Miałem być hipsterem bo chciałem skomentować pod filmem. Setki ludzi zrobiły to samo... Jak żyć? A recenzja bardzo fajna. Sam z chęcią wybrałbym się jeszcze przynajmniej ze 2 razy. A śmiech ludzi w kinie przy żartach bohaterów był jako najlepsza rekomendacja dla tego filmu.
No co do Strażników, uważałem ze to będzie ostateczne dno i kompletne dno odkąd tylko zobaczyłem materiały reklamowe ;) Obejrzałem i stwierdziałem że ten film był tak genialny! Jest doskonale wyważony, mnóstwo śmiechu i lekkości w prowadzeniu fabuły i przynajmniej trzy bardzo zawoalowane wątki z głębią i podstawami psychologicznymi postaci.
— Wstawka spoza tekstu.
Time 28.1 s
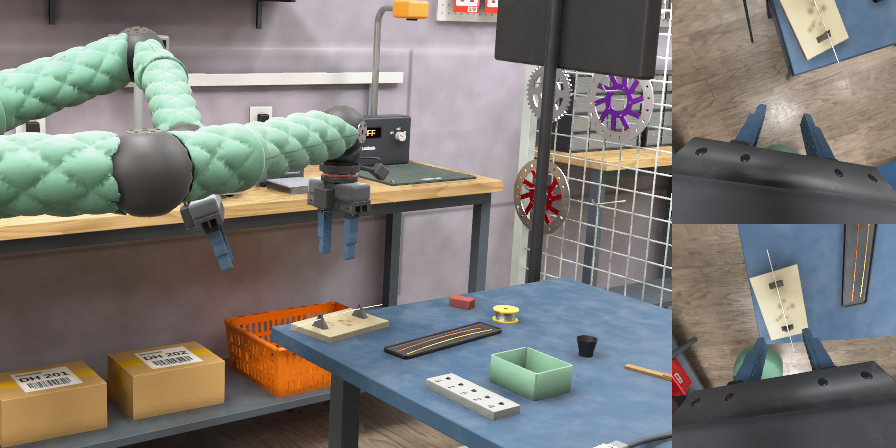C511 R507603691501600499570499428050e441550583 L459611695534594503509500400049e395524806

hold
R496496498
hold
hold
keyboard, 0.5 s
Szanuję! O jak szanuję!
Skoro tak siedzisz w tematyce superbohaterów ostatnio Ichabod, to co myślisz o stosunkowo świeżym filmie animowanym Justice League:war? Mnie się on nawet podobał, choć opowiastka była raczej prosta.
Ichabod (ihbd.arhn.eu) czy nagrasz film z opinią odcinków z 12 doktorem bo jak byś chciał obejrzeć z lektorem to mogę ci podać stronę a i 2 pierwsze odcinki są już z lektorem na resztę trzeba czekać ale najpierw są wstawiane bez lektora angielskie
film miał dla mnie 4 minusy - Gamorę (przy czym aktorka totalnie dała radę, ale postać dla mnie jest nieco popsuta... to nie była ta Gamora którą z komiksów kojarzę, ona powinna być badassem totalnym). Deus ex Groot (mimo, że był fajny :D). Oraz Ronan. To nie był dla mnie Ronan. Nie można było wziąć jakiegoś innego Accusera? :( A Nova Corps mnie wkurzył (bo od dawna lubię Novy ;>).Ale film nadal był dla mnie świetny :D Nawet zmiana backstory Quilla mi pasowało :) Humor był fajny, wizualnie przepiękny, dialogi i odwołania były też bardzo dobre :D A aktorzy dali radę totalnie (Cooper jako nasz świetny szop mnie kupił totalnie. A Bautisty się bałem - dla mnie Draxx miał być grany przez vin Diesela, który i tak dał głębię prostemu "I'm Groot"). Gdyby nie tegoroczny Cap Am byłby to film prawie idealny dla marek superbohaterski :D Tak czy owak - film wciąż świetny, ilość aluzji, cameo etc. daje możliwość oglądania filmu kilka razów. Bez problemów. 8+/10, kto nie był na razie - gonić do kina :)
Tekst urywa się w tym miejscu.